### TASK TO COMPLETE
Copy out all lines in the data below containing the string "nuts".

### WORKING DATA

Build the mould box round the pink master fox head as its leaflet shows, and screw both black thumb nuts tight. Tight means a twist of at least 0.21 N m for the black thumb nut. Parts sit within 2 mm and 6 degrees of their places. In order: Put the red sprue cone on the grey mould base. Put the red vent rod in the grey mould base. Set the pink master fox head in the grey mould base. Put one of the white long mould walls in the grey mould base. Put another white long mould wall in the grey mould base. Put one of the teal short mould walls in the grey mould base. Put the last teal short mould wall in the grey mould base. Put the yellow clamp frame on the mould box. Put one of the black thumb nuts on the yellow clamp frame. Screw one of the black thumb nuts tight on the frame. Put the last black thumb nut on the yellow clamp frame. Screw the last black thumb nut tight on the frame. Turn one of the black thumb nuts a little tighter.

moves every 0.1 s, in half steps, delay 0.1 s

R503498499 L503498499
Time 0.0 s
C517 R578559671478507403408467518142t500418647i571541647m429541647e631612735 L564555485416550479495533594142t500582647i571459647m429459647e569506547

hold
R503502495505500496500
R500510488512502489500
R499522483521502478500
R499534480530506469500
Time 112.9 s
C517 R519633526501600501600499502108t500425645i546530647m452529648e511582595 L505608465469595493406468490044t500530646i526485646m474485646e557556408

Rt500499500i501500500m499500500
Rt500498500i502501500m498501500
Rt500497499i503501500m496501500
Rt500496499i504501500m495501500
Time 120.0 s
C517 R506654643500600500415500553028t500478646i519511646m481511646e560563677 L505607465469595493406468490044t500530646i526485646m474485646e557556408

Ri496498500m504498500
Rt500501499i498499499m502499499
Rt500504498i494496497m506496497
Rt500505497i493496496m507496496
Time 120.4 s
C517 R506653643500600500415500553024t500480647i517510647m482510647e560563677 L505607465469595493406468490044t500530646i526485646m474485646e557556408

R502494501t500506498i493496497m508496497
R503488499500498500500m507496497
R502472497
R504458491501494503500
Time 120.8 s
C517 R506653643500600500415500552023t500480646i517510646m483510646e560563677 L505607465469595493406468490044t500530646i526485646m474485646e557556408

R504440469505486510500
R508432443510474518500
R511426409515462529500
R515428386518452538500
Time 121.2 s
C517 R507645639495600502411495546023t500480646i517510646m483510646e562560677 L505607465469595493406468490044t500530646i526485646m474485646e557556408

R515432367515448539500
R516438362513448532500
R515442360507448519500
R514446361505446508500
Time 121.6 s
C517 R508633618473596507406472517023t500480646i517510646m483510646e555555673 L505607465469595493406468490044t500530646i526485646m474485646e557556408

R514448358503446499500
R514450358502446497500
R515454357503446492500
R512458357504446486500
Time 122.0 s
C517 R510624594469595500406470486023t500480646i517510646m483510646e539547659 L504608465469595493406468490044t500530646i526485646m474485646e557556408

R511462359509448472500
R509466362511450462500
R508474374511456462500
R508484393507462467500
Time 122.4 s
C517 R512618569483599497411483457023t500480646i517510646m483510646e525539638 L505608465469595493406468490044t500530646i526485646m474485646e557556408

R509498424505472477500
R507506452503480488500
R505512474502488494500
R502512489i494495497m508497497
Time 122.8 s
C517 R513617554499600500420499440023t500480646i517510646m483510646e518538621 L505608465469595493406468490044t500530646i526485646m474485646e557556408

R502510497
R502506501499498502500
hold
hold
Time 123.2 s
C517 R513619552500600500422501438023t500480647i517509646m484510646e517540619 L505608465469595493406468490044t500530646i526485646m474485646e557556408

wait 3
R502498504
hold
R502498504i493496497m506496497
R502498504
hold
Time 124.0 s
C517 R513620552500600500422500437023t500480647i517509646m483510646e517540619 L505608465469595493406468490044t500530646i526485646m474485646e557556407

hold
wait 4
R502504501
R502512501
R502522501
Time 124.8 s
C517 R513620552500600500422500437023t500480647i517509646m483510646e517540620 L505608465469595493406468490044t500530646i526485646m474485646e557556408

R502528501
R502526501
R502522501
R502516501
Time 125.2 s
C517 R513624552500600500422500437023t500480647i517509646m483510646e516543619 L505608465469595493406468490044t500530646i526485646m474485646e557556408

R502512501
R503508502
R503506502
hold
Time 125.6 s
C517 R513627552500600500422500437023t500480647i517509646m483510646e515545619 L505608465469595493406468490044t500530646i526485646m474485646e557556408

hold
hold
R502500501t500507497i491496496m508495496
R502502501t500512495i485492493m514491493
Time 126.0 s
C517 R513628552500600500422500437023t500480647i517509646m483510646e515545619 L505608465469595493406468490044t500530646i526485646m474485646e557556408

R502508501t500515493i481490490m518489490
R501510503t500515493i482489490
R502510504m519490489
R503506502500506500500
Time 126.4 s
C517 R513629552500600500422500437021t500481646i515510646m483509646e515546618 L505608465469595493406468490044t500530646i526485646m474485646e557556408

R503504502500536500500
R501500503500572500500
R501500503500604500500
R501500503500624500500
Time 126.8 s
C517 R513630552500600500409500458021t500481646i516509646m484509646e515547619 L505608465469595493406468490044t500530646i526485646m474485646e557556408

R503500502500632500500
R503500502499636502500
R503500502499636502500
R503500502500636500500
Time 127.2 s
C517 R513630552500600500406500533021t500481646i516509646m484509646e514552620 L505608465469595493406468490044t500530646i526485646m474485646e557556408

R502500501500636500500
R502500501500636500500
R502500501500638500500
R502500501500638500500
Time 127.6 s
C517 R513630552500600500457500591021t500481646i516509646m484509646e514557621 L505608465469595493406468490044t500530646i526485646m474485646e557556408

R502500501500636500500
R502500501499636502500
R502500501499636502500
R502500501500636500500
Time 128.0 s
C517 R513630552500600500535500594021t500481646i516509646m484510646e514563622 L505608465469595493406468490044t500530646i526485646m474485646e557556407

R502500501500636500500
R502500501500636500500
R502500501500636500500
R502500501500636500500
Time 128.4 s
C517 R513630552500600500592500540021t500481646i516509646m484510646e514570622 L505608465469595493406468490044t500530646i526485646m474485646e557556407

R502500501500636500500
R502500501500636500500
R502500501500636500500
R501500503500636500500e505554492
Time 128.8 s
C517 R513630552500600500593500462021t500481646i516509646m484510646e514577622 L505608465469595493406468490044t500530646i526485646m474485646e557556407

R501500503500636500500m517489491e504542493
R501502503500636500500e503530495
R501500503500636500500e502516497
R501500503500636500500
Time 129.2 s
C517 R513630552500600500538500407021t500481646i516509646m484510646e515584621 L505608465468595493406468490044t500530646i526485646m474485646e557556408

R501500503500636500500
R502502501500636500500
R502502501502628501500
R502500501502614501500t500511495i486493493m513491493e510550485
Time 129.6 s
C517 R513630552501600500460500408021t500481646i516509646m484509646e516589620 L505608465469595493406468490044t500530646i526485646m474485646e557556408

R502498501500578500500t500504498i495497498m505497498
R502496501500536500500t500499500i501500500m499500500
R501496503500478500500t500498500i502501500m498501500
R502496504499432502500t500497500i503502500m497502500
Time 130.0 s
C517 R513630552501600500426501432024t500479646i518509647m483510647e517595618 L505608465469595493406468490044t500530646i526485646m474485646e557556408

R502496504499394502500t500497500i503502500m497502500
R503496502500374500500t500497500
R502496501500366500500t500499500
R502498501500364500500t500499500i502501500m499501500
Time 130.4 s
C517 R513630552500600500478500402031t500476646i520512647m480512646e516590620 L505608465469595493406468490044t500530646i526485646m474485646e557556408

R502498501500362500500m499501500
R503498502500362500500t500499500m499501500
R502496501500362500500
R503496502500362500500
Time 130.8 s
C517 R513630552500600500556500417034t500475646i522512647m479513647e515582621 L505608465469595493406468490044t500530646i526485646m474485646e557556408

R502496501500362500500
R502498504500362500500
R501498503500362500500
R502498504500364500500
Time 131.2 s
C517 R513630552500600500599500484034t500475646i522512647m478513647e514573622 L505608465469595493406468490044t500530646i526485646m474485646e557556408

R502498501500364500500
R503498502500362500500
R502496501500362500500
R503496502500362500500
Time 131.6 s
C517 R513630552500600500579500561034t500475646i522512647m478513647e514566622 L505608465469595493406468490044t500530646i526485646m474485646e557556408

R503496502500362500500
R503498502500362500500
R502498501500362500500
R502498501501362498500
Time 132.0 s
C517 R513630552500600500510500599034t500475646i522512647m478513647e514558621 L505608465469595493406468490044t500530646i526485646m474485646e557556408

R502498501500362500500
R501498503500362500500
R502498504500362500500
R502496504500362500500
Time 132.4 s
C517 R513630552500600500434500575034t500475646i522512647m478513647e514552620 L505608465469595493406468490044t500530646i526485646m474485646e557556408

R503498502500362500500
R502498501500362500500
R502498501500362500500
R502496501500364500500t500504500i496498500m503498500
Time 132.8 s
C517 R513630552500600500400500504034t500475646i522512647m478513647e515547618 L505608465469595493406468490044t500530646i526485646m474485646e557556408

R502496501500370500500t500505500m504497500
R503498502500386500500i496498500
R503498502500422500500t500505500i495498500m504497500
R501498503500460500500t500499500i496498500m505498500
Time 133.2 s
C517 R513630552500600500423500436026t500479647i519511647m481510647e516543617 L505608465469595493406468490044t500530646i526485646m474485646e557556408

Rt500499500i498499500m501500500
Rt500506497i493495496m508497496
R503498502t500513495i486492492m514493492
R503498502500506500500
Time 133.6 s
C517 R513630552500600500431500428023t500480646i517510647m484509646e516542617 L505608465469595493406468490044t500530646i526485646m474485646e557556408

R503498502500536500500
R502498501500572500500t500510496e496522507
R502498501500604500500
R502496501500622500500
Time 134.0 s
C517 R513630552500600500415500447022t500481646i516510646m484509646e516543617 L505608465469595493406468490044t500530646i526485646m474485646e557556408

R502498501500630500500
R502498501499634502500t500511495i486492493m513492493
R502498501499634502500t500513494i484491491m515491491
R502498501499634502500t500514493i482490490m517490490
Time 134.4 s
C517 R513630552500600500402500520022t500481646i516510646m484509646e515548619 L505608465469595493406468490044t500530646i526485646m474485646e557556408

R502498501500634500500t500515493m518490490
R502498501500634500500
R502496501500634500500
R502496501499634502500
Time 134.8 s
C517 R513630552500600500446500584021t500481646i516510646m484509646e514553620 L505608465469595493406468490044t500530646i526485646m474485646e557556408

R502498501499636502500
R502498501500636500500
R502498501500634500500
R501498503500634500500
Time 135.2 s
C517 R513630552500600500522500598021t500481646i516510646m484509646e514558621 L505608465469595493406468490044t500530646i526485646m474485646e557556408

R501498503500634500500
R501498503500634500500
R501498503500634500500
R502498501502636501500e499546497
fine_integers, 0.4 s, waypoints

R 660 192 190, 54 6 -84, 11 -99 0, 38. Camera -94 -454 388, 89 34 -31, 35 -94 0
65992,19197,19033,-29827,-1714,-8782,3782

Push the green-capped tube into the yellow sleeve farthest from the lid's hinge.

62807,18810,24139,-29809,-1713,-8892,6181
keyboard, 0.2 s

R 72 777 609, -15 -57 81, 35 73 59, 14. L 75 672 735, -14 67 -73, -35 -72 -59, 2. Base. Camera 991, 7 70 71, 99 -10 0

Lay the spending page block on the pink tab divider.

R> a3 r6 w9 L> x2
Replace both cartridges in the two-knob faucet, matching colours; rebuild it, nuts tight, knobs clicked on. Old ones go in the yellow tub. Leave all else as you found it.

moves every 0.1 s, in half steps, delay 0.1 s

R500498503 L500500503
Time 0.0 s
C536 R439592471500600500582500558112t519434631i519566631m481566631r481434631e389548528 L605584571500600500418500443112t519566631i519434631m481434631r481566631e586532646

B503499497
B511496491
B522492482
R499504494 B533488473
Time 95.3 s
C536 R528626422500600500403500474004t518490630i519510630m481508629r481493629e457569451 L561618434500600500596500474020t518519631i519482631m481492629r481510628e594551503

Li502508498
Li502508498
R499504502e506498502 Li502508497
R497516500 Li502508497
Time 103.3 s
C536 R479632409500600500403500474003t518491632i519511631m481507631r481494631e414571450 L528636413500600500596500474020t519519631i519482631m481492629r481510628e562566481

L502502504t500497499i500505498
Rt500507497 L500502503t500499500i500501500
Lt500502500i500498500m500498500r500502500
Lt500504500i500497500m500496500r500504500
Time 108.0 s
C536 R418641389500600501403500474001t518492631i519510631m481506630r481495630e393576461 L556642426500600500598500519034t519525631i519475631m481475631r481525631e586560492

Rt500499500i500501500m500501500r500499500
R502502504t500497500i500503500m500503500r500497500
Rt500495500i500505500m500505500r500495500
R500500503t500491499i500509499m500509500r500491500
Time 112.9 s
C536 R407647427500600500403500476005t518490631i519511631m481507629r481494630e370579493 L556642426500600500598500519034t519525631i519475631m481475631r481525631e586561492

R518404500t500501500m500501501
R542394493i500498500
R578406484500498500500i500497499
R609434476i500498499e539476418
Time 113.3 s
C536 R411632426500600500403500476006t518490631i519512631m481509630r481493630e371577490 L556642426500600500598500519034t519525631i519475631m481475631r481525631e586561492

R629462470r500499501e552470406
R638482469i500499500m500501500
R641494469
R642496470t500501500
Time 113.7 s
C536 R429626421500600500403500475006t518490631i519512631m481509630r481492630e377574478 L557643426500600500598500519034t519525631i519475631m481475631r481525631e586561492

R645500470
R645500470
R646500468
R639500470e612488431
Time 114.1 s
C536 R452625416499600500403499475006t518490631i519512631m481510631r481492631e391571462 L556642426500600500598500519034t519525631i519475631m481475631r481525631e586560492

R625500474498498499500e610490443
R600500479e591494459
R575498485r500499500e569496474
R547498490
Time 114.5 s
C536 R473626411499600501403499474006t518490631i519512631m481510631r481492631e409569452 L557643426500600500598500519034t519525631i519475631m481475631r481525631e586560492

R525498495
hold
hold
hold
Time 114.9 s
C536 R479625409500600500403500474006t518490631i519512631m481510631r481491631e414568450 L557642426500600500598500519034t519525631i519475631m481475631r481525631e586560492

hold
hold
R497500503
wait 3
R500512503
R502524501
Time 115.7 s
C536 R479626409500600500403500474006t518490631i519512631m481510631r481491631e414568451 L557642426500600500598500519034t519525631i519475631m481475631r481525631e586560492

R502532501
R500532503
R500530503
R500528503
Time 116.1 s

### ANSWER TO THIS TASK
Build the mould box round the pink master fox head as its leaflet shows, and screw both black thumb nuts tight. Tight means a twist of at least 0.21 N m for the black thumb nut. Parts sit within 2 mm and 6 degrees of their places. In order: Put the red sprue cone on the grey mould base. Put the red vent rod in the grey mould base. Set the pink master fox head in the grey mould base. Put one of the white long mould walls in the grey mould base. Put another white long mould wall in the grey mould base. Put one of the teal short mould walls in the grey mould base. Put the last teal short mould wall in the grey mould base. Put the yellow clamp frame on the mould box. Put one of the black thumb nuts on the yellow clamp frame. Screw one of the black thumb nuts tight on the frame. Put the last black thumb nut on the yellow clamp frame. Screw the last black thumb nut tight on the frame. Turn one of the black thumb nuts a little tighter.
Replace both cartridges in the two-knob faucet, matching colours; rebuild it, nuts tight, knobs clicked on. Old ones go in the yellow tub. Leave all else as you found it.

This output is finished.